Military analysts believe that the Azerbaijan Airlines aircraft that crashed on Christmas Day while travelling from Baku to Grozny in Russia near Kazakhstan's Aqtau may have been unintentionally struck by a Russian missile or anti-aircraft fire.

Of the 67 individuals on board, 38 perished in the disaster, including five crew members and 62 passengers. Eleven and sixteen-year-old girls were two of the 29 survivors.

Media outlets including the Wall Street Journal, Euronews, and AFP have stated that aviation experts have discovered holes in the plane's fuselage and marks on the plane's tail that may have been caused by missile shrapnel, even though the investigation is still ongoing.

A video posted on X from the military conflict website Clash Report showed several enormous flaws in the aircraft's fuselage.

Besides this, the Azerbaijan Airlines aircraft was heading toward an area where reports of Ukrainian drone activity had been made. Other than this, anti-aircraft defences provide strong protection for Grozny, the capital of Chechnya and a major target for Kyiv in the current conflict with Russia.

Yury Podolyaka, a Russian military blogger, told AFP that the holes in pictures of the plane's wreckage seemed to be created by an "anti-aircraft missile system." Possibly, he said, the aircraft was "accidentally hit by an air-defense missile."

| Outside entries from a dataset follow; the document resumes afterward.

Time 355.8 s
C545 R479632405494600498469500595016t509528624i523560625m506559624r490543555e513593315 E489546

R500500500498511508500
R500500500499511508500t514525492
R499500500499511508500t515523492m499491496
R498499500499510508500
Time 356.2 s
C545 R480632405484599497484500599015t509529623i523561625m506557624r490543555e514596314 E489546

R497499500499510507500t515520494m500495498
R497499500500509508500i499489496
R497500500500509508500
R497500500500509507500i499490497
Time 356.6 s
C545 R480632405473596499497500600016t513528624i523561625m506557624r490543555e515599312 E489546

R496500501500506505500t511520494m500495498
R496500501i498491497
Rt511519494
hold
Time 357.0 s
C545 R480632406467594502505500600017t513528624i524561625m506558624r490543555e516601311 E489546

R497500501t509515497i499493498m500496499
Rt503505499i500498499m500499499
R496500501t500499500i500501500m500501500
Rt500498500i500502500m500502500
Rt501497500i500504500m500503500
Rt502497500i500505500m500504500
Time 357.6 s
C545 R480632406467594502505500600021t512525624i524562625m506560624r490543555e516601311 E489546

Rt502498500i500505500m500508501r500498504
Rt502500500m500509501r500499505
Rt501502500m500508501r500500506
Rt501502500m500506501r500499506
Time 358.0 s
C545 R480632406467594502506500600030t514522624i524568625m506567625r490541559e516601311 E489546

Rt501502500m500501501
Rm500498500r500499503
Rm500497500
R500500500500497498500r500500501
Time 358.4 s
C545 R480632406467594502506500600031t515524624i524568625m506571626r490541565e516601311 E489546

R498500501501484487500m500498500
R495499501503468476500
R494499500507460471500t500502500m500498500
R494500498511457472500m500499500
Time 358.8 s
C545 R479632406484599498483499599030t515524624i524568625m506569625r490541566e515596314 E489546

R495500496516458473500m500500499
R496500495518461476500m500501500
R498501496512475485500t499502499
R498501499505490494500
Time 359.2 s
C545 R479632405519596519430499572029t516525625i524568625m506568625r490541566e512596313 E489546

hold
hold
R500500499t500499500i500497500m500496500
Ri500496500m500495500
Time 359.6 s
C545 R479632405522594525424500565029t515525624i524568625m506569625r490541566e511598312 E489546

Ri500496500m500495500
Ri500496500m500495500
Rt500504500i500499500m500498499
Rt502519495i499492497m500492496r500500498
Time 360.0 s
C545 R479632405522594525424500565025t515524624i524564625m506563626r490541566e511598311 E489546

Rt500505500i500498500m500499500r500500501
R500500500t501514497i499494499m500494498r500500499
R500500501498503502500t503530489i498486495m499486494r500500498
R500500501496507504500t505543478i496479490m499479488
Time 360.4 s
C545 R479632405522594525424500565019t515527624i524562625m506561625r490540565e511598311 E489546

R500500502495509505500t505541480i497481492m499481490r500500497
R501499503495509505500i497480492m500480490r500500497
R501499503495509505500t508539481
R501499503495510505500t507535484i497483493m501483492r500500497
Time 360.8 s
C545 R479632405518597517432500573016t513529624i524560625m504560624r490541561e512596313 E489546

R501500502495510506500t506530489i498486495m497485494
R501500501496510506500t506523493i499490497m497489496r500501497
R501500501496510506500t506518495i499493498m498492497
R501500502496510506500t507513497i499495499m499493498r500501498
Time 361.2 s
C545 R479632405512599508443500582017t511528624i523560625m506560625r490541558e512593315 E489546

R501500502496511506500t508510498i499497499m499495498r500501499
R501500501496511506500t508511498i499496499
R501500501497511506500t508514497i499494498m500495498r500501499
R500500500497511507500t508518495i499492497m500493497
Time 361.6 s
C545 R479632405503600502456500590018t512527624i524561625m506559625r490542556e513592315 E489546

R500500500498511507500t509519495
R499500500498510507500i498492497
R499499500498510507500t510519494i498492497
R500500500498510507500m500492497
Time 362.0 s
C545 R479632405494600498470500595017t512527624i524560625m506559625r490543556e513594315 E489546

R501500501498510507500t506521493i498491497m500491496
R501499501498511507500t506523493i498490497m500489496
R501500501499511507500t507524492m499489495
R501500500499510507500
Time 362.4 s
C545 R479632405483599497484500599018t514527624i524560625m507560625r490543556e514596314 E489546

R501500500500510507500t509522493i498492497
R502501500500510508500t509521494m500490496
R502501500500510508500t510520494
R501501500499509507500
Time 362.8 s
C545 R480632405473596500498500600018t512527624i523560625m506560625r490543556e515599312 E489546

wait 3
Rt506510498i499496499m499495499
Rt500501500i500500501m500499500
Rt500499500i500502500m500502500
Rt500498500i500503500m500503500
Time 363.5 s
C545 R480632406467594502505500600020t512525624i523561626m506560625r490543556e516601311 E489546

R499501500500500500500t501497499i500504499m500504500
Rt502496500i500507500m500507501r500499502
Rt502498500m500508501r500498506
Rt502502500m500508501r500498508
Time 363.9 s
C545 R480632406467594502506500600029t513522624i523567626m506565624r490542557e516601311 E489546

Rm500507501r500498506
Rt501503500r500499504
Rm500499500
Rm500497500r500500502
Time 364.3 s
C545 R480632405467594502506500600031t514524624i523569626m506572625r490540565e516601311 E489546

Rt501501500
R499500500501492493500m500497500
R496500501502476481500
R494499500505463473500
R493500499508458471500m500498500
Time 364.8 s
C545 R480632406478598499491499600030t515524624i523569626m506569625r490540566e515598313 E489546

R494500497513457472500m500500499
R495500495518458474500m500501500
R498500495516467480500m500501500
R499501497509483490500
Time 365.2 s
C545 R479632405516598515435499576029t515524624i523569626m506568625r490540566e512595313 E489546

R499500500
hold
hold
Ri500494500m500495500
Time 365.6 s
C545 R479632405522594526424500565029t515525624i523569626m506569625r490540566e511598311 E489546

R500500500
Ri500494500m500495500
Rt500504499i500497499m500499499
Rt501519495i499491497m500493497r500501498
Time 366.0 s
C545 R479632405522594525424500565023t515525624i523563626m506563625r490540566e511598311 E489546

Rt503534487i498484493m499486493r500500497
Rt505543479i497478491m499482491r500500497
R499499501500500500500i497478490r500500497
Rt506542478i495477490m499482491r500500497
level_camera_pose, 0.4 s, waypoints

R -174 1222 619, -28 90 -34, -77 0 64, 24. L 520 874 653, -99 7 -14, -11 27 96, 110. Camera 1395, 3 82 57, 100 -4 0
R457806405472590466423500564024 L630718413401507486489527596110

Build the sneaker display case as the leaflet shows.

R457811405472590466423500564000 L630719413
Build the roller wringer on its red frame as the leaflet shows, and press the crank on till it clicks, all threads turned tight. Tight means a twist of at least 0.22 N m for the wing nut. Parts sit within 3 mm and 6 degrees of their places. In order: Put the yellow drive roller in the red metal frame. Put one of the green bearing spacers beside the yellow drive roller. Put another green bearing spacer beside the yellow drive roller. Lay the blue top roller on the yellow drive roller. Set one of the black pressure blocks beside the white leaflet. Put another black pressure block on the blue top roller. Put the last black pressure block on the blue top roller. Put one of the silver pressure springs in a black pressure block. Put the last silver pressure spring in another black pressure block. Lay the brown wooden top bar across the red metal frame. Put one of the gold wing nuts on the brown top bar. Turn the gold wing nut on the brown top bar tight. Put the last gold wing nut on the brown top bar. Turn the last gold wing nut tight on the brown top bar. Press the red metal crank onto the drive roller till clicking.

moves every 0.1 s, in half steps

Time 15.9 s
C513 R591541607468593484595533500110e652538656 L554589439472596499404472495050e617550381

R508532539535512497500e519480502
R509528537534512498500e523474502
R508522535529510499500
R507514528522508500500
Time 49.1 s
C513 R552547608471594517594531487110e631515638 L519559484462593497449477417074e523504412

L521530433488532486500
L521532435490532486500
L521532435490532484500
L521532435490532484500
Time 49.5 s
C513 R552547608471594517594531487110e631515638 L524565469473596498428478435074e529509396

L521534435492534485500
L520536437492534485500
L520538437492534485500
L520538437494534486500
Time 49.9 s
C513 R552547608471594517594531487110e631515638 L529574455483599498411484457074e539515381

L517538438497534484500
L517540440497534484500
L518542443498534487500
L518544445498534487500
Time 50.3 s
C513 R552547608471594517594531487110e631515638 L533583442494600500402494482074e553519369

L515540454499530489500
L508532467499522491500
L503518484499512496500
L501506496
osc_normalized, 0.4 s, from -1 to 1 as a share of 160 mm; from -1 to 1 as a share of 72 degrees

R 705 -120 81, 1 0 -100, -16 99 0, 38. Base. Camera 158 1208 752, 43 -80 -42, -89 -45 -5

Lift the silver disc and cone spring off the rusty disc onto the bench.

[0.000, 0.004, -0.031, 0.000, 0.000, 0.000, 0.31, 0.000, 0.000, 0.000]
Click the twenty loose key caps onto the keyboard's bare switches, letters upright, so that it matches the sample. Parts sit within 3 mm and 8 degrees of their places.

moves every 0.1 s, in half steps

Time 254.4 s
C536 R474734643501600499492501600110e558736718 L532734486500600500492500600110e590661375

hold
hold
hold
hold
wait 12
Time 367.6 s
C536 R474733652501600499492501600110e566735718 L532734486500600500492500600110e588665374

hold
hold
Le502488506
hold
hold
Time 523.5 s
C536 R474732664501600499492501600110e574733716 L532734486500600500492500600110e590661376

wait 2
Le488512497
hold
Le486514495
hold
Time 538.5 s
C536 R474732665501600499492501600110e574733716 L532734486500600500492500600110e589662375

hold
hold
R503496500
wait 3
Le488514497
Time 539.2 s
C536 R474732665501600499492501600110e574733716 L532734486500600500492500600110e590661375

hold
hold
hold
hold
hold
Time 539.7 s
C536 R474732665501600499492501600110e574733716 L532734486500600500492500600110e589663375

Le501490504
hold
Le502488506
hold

"The damage and the state of airspace security point to the same conclusion," Osprey Flight Solutions Chief Intelligence Officer Matt Borie told the Wall Street Journal.

Meduza, a Russian news agency, concurred with this conclusion. The Kyiv Independent said that footage of the damaged airliner revealed evidence of a surface-to-air missile strike and that other military and civilian aircraft struck by the same missiles had also suffered comparable damage.

After their request to land at Grozny airport was turned down, several of the survivors, all of whom were seated in the tail section, reported hearing huge explosions outside the aircraft. The UK's Telegraph claims that the plane's oxygen tanks most likely exploded in midair, causing these explosions.

A female passenger appears to have suffered shrapnel injuries to her leg in one of the plane's interior videos.
A second emergency, perhaps a hydraulics failure led to a request to land in Aqtau, but the plane subsequently turned back across the Caspian Sea, probably toward Kazakhstan.

Regretfully, the aircraft crashed into a field around three kilometres distant before reaching the airport.
The images posted online showed the aircraft trying to stay in the air, nosediving, and eventually crashing into the ground, shattering the fuselage and tail. Azerbaijan Airlines first claimed that a swarm of birds struck the aircraft, however, they subsequently withdrew that claim.